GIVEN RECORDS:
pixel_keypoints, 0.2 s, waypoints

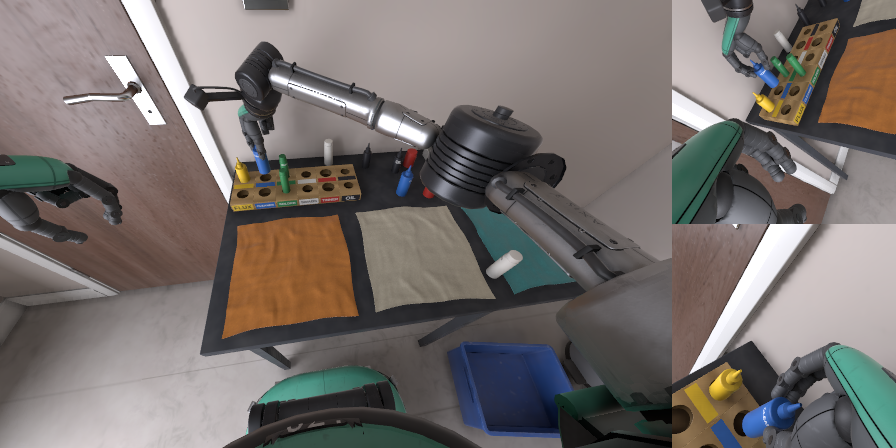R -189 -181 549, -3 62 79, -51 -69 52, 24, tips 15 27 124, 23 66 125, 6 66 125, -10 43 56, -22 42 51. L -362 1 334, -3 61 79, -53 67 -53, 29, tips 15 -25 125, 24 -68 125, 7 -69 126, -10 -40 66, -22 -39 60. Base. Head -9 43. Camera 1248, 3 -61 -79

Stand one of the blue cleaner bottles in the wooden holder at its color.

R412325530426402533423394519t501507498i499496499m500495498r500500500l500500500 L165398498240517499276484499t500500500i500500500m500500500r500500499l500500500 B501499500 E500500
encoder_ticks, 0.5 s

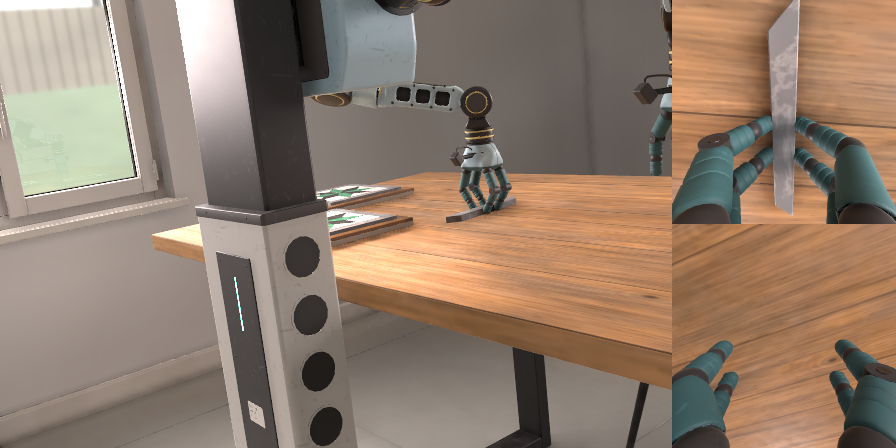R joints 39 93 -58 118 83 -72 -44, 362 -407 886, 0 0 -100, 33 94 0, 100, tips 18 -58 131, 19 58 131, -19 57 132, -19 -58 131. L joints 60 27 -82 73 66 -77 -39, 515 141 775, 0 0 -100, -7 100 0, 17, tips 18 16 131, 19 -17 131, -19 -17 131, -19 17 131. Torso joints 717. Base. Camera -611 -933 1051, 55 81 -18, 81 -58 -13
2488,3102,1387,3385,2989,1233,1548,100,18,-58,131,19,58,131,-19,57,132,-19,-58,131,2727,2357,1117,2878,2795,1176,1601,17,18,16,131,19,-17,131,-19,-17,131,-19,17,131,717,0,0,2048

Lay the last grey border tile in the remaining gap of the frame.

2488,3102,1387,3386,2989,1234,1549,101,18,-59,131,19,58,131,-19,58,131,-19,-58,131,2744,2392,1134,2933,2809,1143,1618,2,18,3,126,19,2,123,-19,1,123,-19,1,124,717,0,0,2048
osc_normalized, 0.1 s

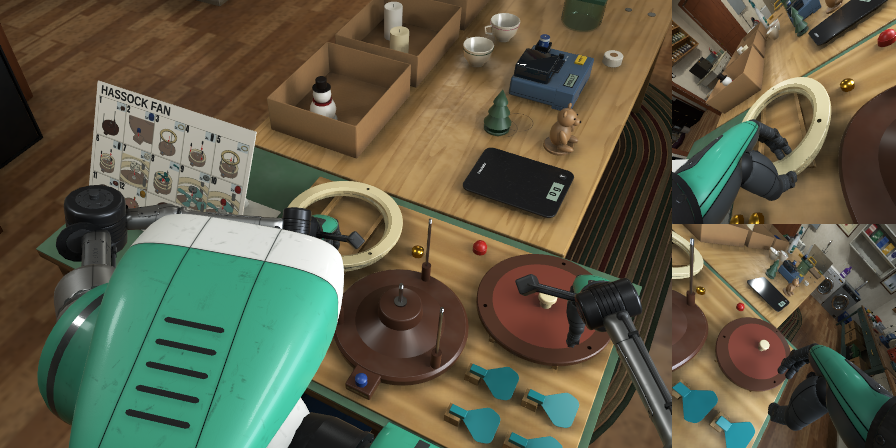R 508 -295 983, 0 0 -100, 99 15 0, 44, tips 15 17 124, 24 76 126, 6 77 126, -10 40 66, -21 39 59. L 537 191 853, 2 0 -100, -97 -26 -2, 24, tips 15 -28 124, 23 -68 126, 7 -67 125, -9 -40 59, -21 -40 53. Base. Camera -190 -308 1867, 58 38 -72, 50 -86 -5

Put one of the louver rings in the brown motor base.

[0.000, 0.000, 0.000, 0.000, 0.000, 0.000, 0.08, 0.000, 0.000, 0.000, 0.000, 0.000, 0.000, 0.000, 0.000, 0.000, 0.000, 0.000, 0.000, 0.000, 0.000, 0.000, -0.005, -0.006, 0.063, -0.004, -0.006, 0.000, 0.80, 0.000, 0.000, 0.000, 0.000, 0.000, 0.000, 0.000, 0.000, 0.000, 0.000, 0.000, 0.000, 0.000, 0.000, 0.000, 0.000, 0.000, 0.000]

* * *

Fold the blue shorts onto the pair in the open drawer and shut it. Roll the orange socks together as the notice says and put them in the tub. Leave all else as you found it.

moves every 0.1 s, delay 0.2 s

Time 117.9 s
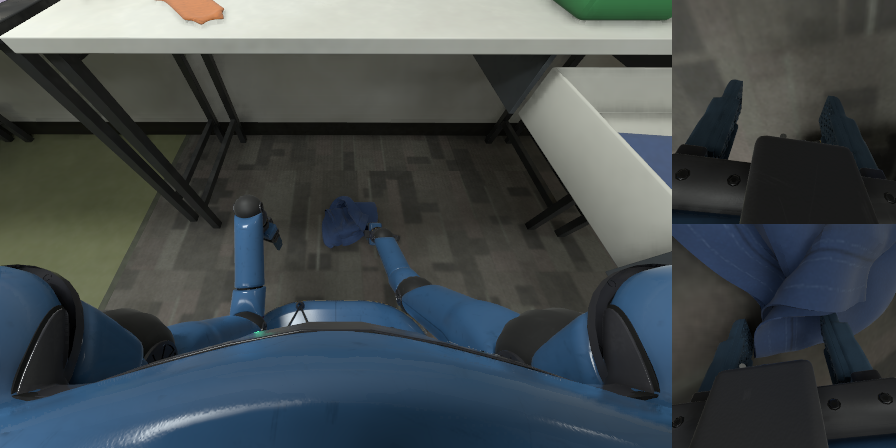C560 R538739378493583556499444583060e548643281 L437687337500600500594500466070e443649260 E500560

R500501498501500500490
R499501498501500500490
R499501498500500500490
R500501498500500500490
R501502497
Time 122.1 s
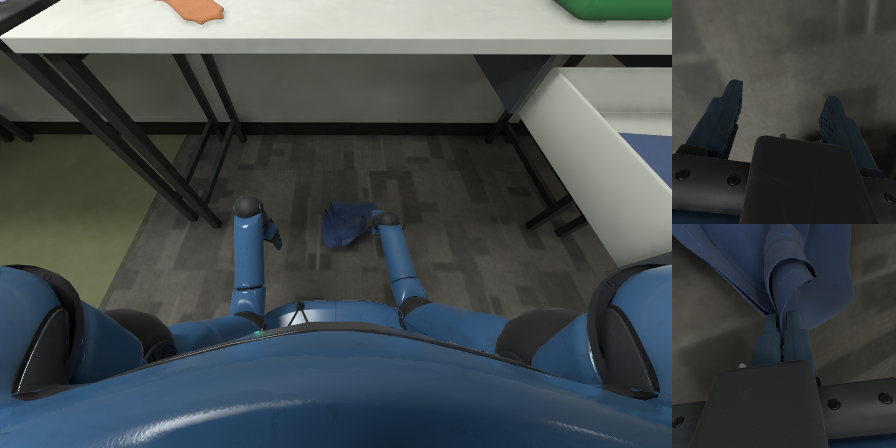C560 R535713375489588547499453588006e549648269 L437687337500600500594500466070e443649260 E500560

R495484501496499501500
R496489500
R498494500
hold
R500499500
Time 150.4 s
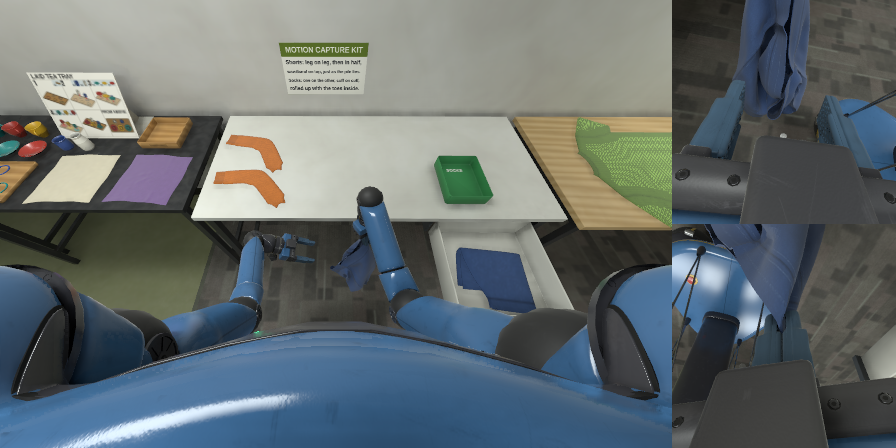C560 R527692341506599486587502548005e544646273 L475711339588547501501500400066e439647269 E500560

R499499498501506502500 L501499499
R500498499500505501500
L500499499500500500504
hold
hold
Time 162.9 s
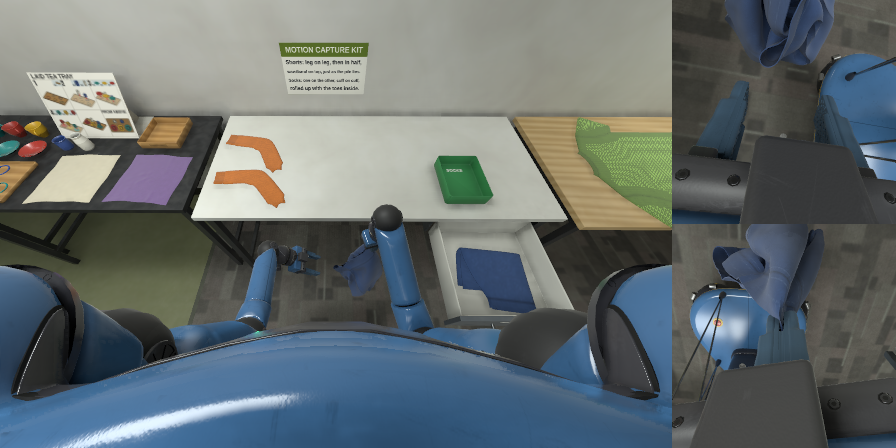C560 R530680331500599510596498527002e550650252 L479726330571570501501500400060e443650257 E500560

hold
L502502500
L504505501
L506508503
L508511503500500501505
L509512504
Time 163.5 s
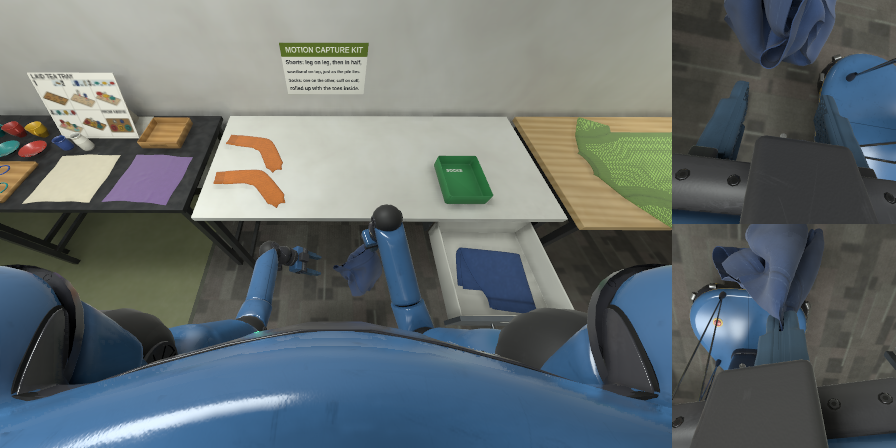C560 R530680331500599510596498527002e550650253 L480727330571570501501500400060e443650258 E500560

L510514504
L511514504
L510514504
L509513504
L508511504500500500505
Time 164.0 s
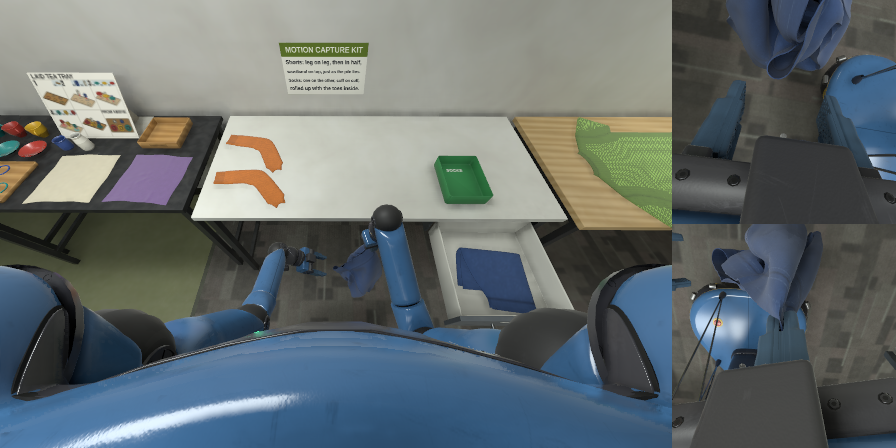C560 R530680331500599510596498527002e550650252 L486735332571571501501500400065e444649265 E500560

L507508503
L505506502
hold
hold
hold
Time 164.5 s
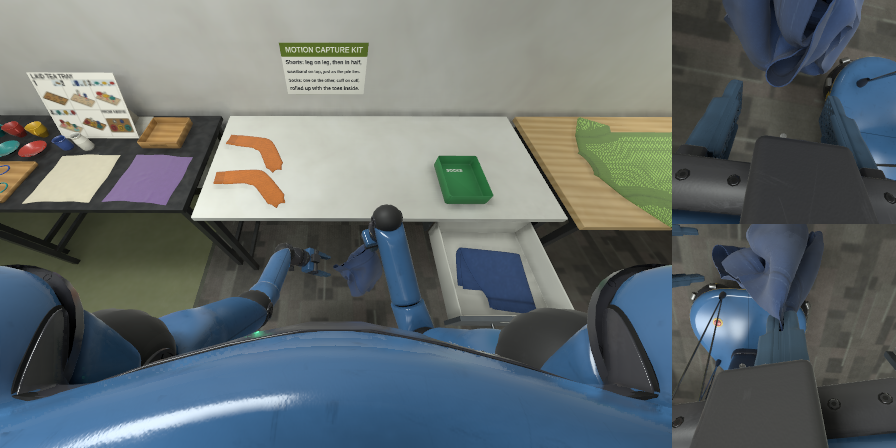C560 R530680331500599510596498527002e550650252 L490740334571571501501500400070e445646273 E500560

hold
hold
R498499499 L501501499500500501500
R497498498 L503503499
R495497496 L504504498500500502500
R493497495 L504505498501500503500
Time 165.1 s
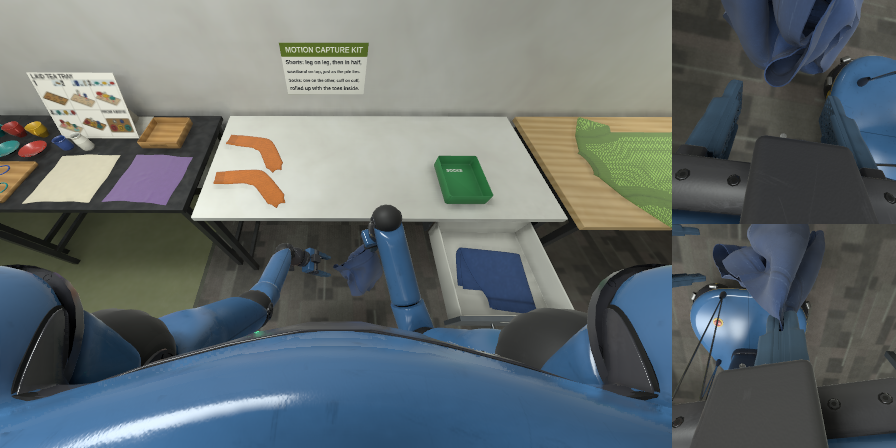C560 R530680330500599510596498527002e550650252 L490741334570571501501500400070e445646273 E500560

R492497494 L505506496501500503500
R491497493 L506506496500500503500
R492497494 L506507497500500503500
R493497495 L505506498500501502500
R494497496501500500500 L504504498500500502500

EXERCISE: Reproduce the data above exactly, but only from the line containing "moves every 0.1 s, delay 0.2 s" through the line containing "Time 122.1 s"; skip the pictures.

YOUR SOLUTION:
moves every 0.1 s, delay 0.2 s

Time 117.9 s
C560 R538739378493583556499444583060e548643281 L437687337500600500594500466070e443649260 E500560

R500501498501500500490
R499501498501500500490
R499501498500500500490
R500501498500500500490
R501502497
Time 122.1 s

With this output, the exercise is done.